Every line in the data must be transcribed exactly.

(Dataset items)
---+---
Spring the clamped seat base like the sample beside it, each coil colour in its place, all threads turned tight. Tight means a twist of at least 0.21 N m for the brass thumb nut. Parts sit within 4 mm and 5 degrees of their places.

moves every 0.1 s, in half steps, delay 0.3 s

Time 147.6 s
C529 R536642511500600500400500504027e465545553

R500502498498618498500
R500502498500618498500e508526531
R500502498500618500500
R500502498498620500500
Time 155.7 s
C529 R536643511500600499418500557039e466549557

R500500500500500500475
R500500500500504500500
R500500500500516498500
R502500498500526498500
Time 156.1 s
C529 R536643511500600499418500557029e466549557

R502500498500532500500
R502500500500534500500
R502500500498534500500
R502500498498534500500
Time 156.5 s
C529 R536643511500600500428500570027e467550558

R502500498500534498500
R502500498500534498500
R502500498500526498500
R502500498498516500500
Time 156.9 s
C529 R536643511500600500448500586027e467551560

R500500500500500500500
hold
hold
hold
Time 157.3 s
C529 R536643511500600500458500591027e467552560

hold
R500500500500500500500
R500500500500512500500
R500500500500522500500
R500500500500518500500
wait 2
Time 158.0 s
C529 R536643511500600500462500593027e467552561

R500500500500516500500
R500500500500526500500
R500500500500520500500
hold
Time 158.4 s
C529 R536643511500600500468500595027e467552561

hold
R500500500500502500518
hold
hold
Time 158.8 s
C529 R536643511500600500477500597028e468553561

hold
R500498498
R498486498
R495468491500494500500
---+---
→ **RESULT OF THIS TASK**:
Spring the clamped seat base like the sample beside it, each coil colour in its place, all threads turned tight. Tight means a twist of at least 0.21 N m for the brass thumb nut. Parts sit within 4 mm and 5 degrees of their places.

moves every 0.1 s, in half steps, delay 0.3 s

Time 147.6 s
C529 R536642511500600500400500504027e465545553

R500502498498618498500
R500502498500618498500e508526531
R500502498500618500500
R500502498498620500500
Time 155.7 s
C529 R536643511500600499418500557039e466549557

R500500500500500500475
R500500500500504500500
R500500500500516498500
R502500498500526498500
Time 156.1 s
C529 R536643511500600499418500557029e466549557

R502500498500532500500
R502500500500534500500
R502500500498534500500
R502500498498534500500
Time 156.5 s
C529 R536643511500600500428500570027e467550558

R502500498500534498500
R502500498500534498500
R502500498500526498500
R502500498498516500500
Time 156.9 s
C529 R536643511500600500448500586027e467551560

R500500500500500500500
hold
hold
hold
Time 157.3 s
C529 R536643511500600500458500591027e467552560

hold
R500500500500500500500
R500500500500512500500
R500500500500522500500
R500500500500518500500
wait 2
Time 158.0 s
C529 R536643511500600500462500593027e467552561

R500500500500516500500
R500500500500526500500
R500500500500520500500
hold
Time 158.4 s
C529 R536643511500600500468500595027e467552561

hold
R500500500500502500518
hold
hold
Time 158.8 s
C529 R536643511500600500477500597028e468553561

hold
R500498498
R498486498
R495468491500494500500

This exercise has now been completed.